= Veronica MacIsaac =

Canadian fashion designer

Veronica MacIsaac is a Canadian fashion designer who specialises in contemporary womenswear made from traditional Scottish tartan fabrics and with Celtic motifs.

== Biography ==
MacIsaac was raised in Cape Breton, Nova Scotia, Canada, and is based in Halifax, Nova Scotia. Her parents are traditional kiltmakers and MacIsaac began sewing when she was aged 4. Her brother Matt MacIsaac is a bagpiper and Celtic musician.

MacIsaac founded Veronica MacIsaac Apparel and specialises in contemporary womenswear made from traditional Scottish tartan fabrics and with Celtic motifs. Her designs have featured in international fashion publications including British Vogue and Vogue Italia.

In 2008, MacIsaac showed in the "Emerging Designer Showcase" of Amsterdam Fashion Week in the Netherlands.

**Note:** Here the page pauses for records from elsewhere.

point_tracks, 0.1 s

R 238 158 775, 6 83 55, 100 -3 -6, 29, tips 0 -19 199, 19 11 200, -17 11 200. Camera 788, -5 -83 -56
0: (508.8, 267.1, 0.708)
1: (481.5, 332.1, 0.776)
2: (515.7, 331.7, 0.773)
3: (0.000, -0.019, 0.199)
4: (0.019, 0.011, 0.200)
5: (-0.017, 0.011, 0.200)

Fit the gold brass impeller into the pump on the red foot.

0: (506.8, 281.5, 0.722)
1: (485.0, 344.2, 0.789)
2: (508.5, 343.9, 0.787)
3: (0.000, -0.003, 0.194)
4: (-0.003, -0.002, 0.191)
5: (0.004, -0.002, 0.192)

In 2016, MacIsaac held a show at the Maritime Museum of the Atlantic in Halifax. She designed a tartan for the 75th anniversary of the group Les Cercle des Fermières Varennes du Québec.

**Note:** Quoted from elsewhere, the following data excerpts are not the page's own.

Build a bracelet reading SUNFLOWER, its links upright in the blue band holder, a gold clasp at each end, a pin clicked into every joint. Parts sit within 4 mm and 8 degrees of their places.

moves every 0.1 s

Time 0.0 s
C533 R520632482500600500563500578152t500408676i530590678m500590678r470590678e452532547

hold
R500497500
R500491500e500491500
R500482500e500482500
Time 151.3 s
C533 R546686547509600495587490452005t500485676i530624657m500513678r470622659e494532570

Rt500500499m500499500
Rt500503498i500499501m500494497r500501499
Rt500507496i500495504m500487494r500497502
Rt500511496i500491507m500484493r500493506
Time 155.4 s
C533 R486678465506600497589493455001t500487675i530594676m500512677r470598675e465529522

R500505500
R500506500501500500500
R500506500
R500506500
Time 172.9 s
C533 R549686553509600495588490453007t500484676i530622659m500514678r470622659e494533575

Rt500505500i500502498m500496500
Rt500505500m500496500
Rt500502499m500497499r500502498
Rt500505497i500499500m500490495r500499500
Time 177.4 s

In 2019, MacIsaac designed a green, red, black, gold, white and tan tartan in honour of the Nova Scotia Legislature's 200th anniversary, which was unveiled by the Speaker of the House of Assembly, Kevin Murphy, and Gaelic Affairs Minister, Randy Delorey. This was the first time in Canada that a Legislative Assembly had its own tartan.

Also in 2019, MacIsaac held her first fashion show on Cape Breton Island at the Bras d'Or Lakes Inn in St. Peter's, and was part of "The Fabric of our DNA" fashion show alongside Donn Sabean, tREv Clothing, Michelle Rober Fashion, Fervente Canada and African Apparel.

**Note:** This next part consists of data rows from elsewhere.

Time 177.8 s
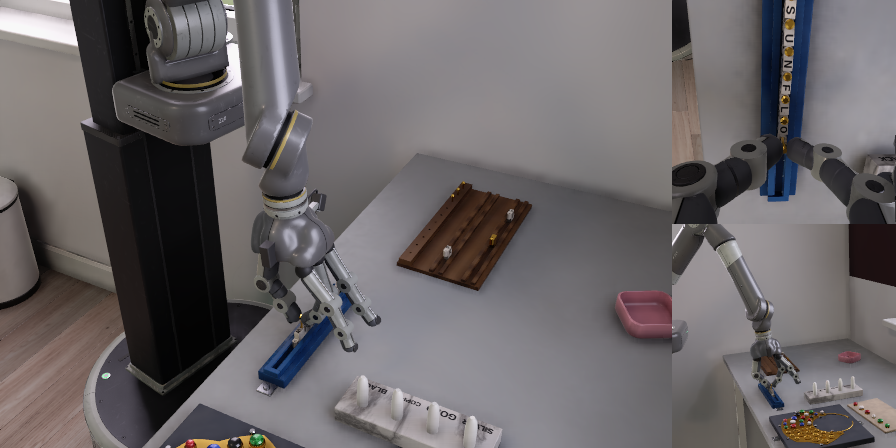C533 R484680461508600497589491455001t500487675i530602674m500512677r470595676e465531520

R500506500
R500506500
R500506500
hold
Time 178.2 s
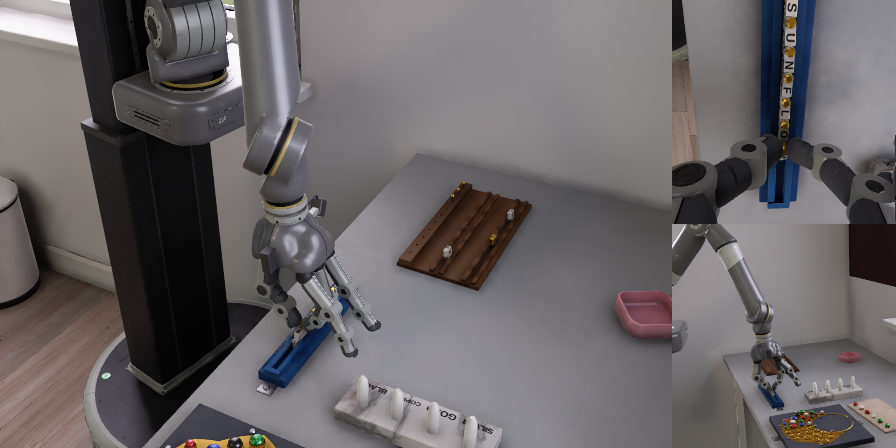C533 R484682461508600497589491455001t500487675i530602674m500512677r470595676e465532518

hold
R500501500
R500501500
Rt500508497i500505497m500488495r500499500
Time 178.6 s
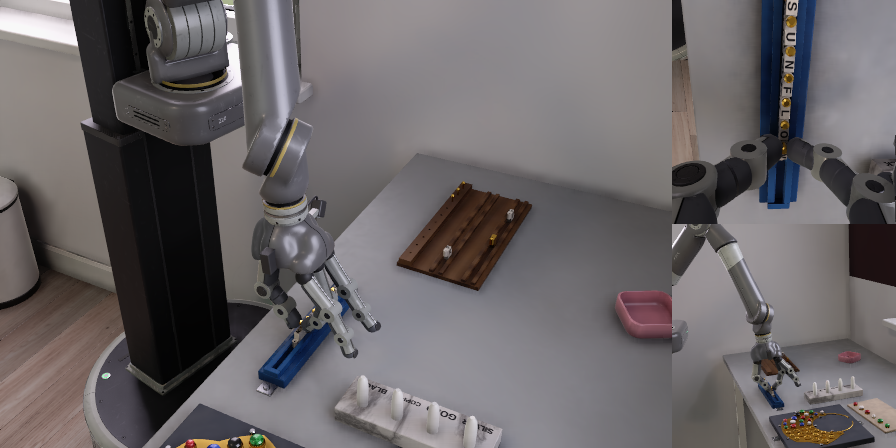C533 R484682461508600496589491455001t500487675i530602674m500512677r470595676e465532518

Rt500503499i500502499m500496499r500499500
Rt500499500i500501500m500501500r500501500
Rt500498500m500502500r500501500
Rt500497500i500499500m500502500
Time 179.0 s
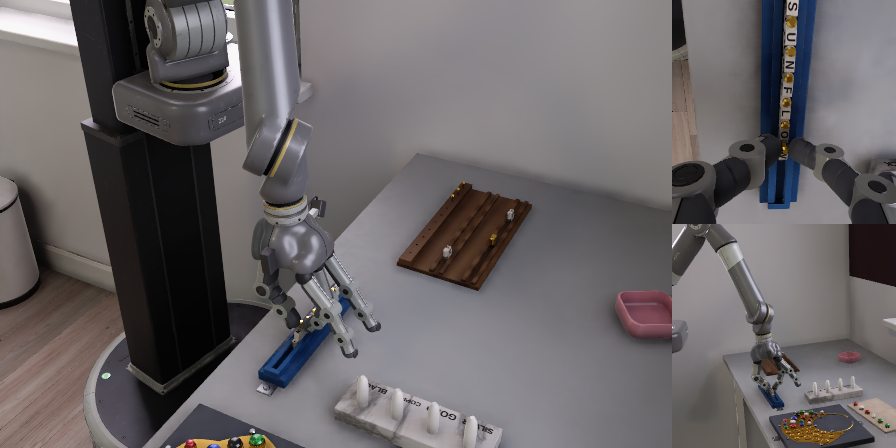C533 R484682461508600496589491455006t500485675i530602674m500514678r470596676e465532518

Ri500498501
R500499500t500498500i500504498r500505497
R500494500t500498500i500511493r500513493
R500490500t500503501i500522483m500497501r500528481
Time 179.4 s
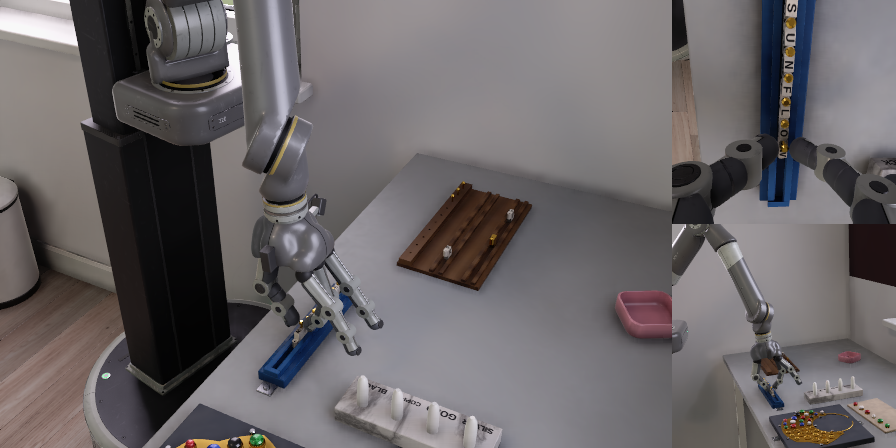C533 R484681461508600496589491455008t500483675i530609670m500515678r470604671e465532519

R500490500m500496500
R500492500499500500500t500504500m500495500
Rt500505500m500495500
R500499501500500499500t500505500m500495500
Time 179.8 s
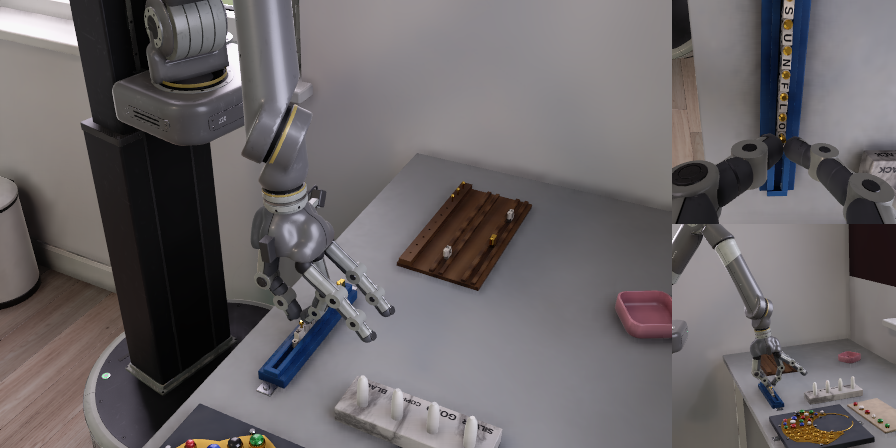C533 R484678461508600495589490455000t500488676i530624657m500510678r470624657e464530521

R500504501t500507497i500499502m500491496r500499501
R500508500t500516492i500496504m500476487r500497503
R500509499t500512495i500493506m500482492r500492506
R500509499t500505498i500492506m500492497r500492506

During the COVID-19 pandemic, MacIsaac created Nova Scotia and Cape Breton tartan face masks and donated the proceeds to charity.

In 2021, MacIsaac was featured as a clue in a New Yorker crossword. She created a couture gown made out of toilet paper for a cancer society fundraiser. She has also participated in events for the Fredericton Society of St Andrew Pipe Band.

In 2022, MacIsaac designed a tartan for the Halifax Gay Men's Chorus (HGMC).